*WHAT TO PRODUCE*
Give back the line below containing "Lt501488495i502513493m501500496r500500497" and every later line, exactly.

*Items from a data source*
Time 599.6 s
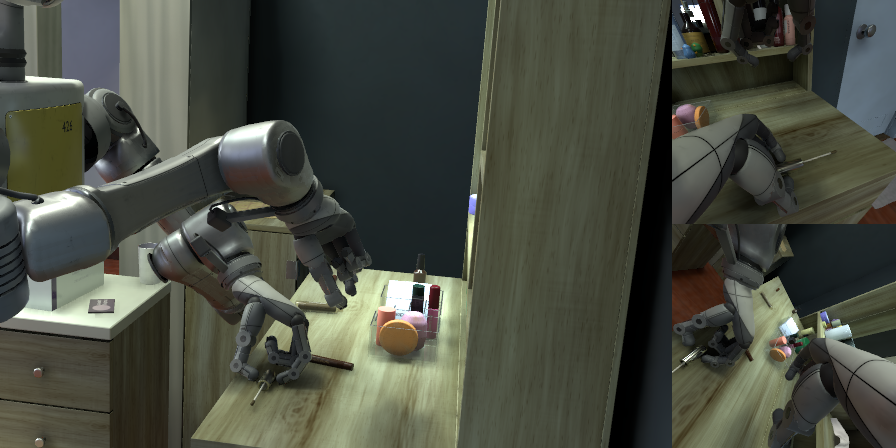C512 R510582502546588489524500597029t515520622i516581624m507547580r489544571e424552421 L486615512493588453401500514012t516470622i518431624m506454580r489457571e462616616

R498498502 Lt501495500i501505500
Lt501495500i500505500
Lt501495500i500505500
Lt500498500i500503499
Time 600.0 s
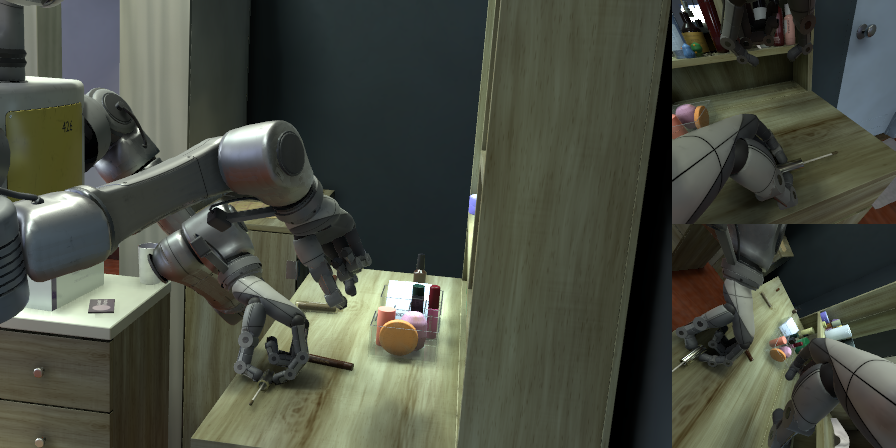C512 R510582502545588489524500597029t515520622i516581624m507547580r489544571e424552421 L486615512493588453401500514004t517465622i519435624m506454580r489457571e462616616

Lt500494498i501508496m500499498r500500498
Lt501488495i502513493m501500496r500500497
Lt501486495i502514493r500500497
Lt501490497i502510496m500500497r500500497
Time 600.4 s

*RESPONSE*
Lt501488495i502513493m501500496r500500497
Lt501486495i502514493r500500497
Lt501490497i502510496m500500497r500500497
Time 600.4 s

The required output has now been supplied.